José Albelda.  El ayuno. Levante-emv. 15/04/2000

Pero la huelga de hambre que algunos vecinos del Cabanyal mantienen en el Parterre supone un drástico cambio de estrategia.  Cuando se pasa de los argumentos y la protesta colectiva a algo tan extremo como un ayuno dilatado en el tiempo, es que algo está fallando en nuestro sistema mal llamado democrático.

José Albelda *   El ayuno

Decía Félix de Azúa en su penúltimo libro que para que una ciudad sea habitable y no una máquina de producir locos, ha de estar al servicio de algo más que un puñado de usureros.  Sin embargo, la evolución de las ciudades en la era de la globalización tiende cada vez más a olvidar a sus habitantes, a no respetar el mantenimiento de una legítima identidad enraizada en la diversidad arquitectónica de sus barrios.

Las ciudades van siendo colonizadas —sobre todo en el extrarradio— por un corsé de simple técnica constructiva anodina, que nada tiene que ver con la tradición de la arquitectura entendida como una de las Bellas Artes.  Pero puede ocurrir, como es el caso, que algunos ciudadanos se resistan a la demolición de su barrio. Y que muchos otros no se crean que la destrucción de la arquitectura modernista popular, para construir bloques impersonales y dar paso a muchos más coches, sea progreso del bueno.

Desoídas las palabras razonables y las alegaciones formales, quedan los gestos, más extremos cuanto más sordo es el oído. En nuestra era mediática,  los símbolos que escenifican  las protestas sociales han ido progresivamente ahorrando en esfuerzo. De las multitudinarias sentadas o manifestaciones de otros tiempos se ha pasado,  por imperativos prácticos, a puestas en escena breves y bien calculadas,  lo justo para que una pancarta y unos cuantos activistas salgan bien enmarcados en una foto o en un plano de cámara. Pero la huelga de hambre que algunos vecinos del Cabanyal mantienen en el Parterre supone un drástico cambio de estrategia.  Cuando se pasa de los argumentos y la protesta colectiva a algo tan extremo como un ayuno dilatado en el tiempo, es que algo está fallando en nuestro sistema mal llamado democrático.

Gandhi fue uno de los primeros en ayunar en este nuevo sentido, no para intentar fundirse intensamente con algún Dios, objetivo de los ascetas anteriores,  sino para reclamar la atención de personajes con poder terrenal, los gobernantes. Una protesta basada en la aceptación del daño físico, en el hambre consciente en la sociedad de la opulencia, es la penúltima respuesta ante el fracaso de los intentos de diálogo y el ninguneo inaceptable.
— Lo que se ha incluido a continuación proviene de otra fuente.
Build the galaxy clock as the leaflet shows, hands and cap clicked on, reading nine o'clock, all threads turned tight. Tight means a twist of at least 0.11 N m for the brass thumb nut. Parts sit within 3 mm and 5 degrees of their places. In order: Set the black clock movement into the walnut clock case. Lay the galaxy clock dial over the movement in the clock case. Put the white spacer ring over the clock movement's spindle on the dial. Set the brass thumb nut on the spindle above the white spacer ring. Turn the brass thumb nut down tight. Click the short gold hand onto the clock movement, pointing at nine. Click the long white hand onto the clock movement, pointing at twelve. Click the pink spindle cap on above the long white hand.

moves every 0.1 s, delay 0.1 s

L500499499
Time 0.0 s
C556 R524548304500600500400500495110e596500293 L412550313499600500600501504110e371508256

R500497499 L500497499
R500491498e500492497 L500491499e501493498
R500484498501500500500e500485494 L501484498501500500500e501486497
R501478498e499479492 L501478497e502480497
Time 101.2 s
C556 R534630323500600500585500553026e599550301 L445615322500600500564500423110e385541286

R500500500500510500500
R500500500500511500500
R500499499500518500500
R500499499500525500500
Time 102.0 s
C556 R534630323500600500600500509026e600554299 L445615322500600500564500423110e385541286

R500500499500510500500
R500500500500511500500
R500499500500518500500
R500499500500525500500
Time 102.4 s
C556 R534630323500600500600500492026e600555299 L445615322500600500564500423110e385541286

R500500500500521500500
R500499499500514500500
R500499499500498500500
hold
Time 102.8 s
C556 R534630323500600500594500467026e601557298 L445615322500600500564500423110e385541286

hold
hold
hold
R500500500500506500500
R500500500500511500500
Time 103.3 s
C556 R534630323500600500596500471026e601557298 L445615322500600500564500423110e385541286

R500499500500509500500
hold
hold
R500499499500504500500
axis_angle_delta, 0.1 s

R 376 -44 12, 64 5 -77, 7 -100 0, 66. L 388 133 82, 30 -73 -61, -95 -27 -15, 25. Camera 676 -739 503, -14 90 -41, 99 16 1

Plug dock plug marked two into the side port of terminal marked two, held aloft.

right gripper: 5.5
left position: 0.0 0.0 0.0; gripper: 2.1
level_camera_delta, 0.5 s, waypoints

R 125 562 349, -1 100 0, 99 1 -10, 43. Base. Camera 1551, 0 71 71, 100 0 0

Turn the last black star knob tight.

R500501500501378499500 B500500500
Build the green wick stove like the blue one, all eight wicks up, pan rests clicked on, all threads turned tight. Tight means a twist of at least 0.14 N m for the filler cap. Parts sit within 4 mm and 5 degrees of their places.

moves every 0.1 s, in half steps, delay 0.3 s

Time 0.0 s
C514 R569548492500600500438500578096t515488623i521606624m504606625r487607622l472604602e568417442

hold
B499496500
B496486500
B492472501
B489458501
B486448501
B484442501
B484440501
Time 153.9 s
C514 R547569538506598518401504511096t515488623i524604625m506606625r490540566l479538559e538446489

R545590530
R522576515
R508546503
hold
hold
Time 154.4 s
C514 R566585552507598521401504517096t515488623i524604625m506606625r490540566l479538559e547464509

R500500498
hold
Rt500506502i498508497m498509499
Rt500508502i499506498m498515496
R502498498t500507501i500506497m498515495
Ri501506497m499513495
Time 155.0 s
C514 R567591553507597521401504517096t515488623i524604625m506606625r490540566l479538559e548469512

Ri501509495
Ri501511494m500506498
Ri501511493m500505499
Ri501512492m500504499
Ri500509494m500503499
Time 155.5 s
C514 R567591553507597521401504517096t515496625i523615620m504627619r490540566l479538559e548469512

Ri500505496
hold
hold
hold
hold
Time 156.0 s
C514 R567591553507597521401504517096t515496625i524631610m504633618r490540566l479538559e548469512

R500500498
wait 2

La rabia y el dolor integral se expresan así a través del deterioro, se hacen visibles y continuos, creciendo exponencialmente según pasa el tiempo.  Gandhi, que además de idealista era un fino estratega —virtudes que no tienen porqué ser incompatibles—, sabía que sus arriesgados ayunos podían triunfar, en una sociedad donde la muerte humana era un paisaje de lo más común, porque él era simbólicamente importante, representaba ideas con un fundamento ético incuestionable y acrisolaba, alrededor de su frágil figura, una multitud de seguidores.

Este nuevo ayuno, para que tenga éxito, debe ser respaldado por todos aquellos que creemos que la razón y la cultura deben ser escuchadas en defensa de una ciudad diversa y habitable;  por todos aquellos que consideramos irrenunciable que, en lo que afecta directamente a nuestro entorno y a nuestras vidas, se debe contar con los ciudadanos.

* Profesor de la Universidad de Valencia.